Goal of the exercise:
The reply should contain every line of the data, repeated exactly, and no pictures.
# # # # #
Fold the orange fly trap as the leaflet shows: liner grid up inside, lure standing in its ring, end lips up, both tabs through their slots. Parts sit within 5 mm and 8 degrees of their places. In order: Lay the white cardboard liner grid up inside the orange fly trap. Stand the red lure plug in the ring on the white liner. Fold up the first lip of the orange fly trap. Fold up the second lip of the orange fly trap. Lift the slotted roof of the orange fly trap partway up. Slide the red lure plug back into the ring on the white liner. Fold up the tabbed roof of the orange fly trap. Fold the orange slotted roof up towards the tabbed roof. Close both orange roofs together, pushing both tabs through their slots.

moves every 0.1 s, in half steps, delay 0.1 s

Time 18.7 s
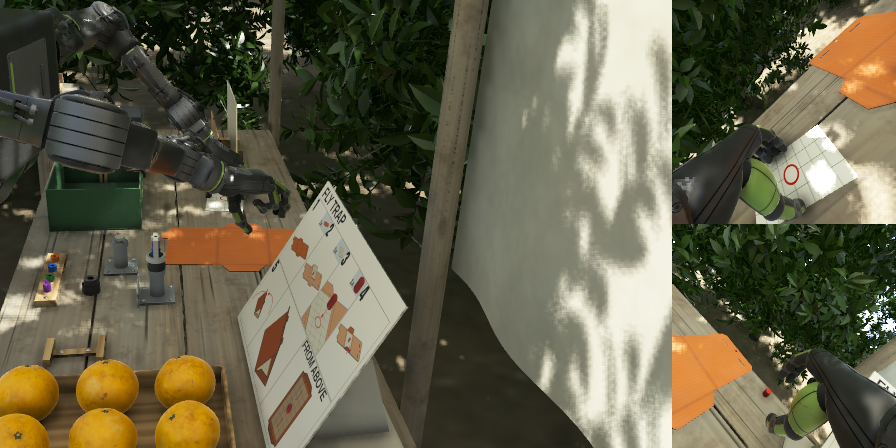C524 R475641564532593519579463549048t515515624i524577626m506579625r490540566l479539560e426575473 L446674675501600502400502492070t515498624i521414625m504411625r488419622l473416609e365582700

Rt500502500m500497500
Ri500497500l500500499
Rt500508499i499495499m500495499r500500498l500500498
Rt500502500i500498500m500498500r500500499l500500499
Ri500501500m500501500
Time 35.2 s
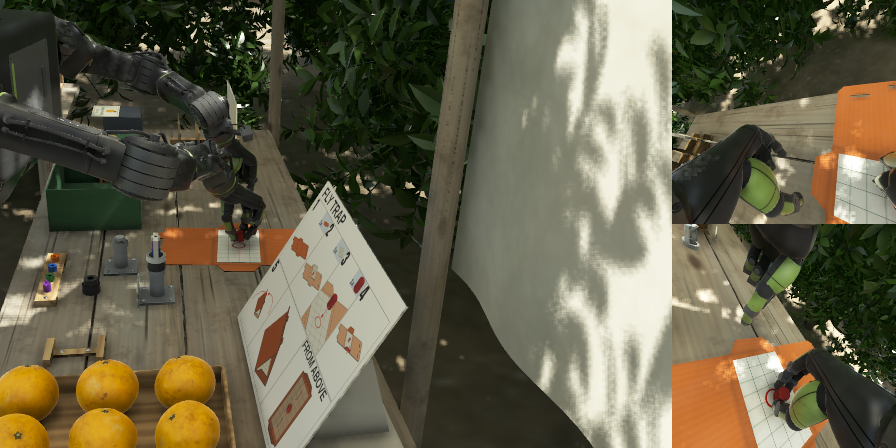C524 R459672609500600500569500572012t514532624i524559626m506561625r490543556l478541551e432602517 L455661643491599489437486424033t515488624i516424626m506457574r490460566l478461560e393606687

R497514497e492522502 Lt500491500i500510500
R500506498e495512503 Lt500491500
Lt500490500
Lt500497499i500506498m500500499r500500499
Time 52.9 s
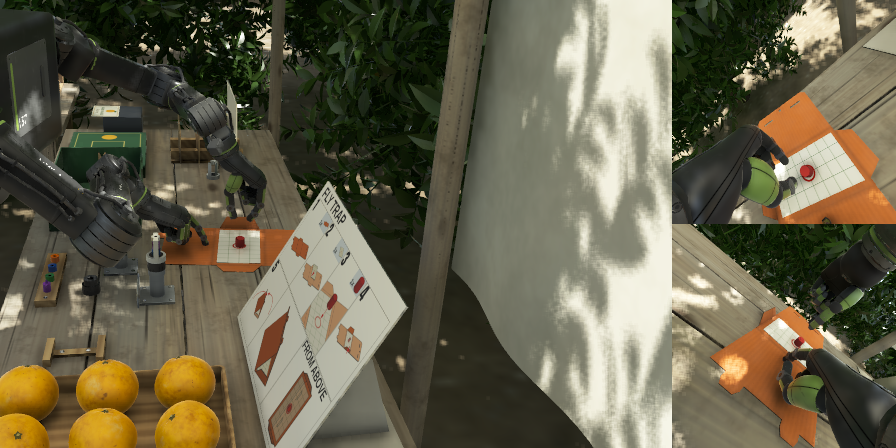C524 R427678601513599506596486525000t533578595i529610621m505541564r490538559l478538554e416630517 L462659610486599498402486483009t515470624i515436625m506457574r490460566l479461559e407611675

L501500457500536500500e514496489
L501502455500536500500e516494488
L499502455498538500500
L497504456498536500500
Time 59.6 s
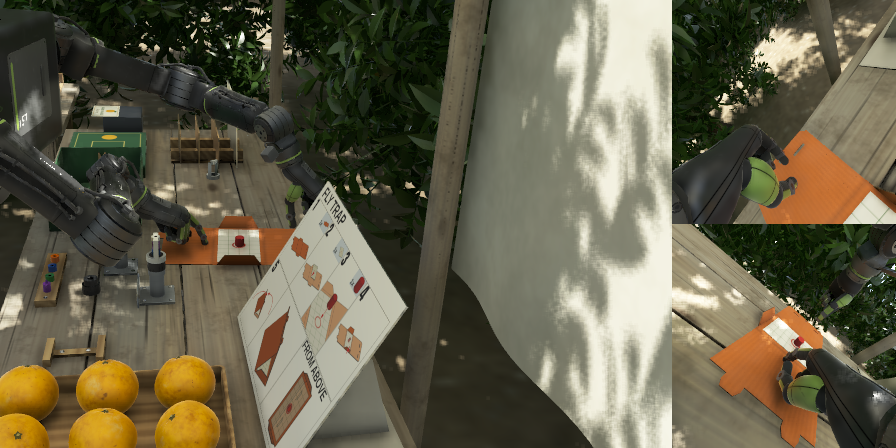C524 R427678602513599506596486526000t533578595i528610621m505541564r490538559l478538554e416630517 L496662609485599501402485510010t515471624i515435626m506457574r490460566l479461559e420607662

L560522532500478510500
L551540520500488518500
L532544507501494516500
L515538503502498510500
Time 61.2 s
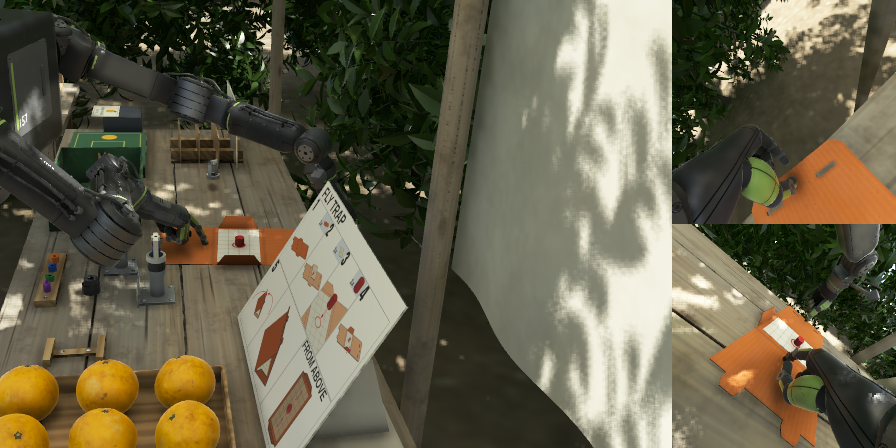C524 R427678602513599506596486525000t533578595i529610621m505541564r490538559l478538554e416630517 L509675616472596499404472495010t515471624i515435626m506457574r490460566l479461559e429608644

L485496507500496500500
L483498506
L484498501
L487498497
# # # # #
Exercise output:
Fold the orange fly trap as the leaflet shows: liner grid up inside, lure standing in its ring, end lips up, both tabs through their slots. Parts sit within 5 mm and 8 degrees of their places. In order: Lay the white cardboard liner grid up inside the orange fly trap. Stand the red lure plug in the ring on the white liner. Fold up the first lip of the orange fly trap. Fold up the second lip of the orange fly trap. Lift the slotted roof of the orange fly trap partway up. Slide the red lure plug back into the ring on the white liner. Fold up the tabbed roof of the orange fly trap. Fold the orange slotted roof up towards the tabbed roof. Close both orange roofs together, pushing both tabs through their slots.

moves every 0.1 s, in half steps, delay 0.1 s

Time 18.7 s
C524 R475641564532593519579463549048t515515624i524577626m506579625r490540566l479539560e426575473 L446674675501600502400502492070t515498624i521414625m504411625r488419622l473416609e365582700

Rt500502500m500497500
Ri500497500l500500499
Rt500508499i499495499m500495499r500500498l500500498
Rt500502500i500498500m500498500r500500499l500500499
Ri500501500m500501500
Time 35.2 s
C524 R459672609500600500569500572012t514532624i524559626m506561625r490543556l478541551e432602517 L455661643491599489437486424033t515488624i516424626m506457574r490460566l478461560e393606687

R497514497e492522502 Lt500491500i500510500
R500506498e495512503 Lt500491500
Lt500490500
Lt500497499i500506498m500500499r500500499
Time 52.9 s
C524 R427678601513599506596486525000t533578595i529610621m505541564r490538559l478538554e416630517 L462659610486599498402486483009t515470624i515436625m506457574r490460566l479461559e407611675

L501500457500536500500e514496489
L501502455500536500500e516494488
L499502455498538500500
L497504456498536500500
Time 59.6 s
C524 R427678602513599506596486526000t533578595i528610621m505541564r490538559l478538554e416630517 L496662609485599501402485510010t515471624i515435626m506457574r490460566l479461559e420607662

L560522532500478510500
L551540520500488518500
L532544507501494516500
L515538503502498510500
Time 61.2 s
C524 R427678602513599506596486525000t533578595i529610621m505541564r490538559l478538554e416630517 L509675616472596499404472495010t515471624i515435626m506457574r490460566l479461559e429608644

L485496507500496500500
L483498506
L484498501
L487498497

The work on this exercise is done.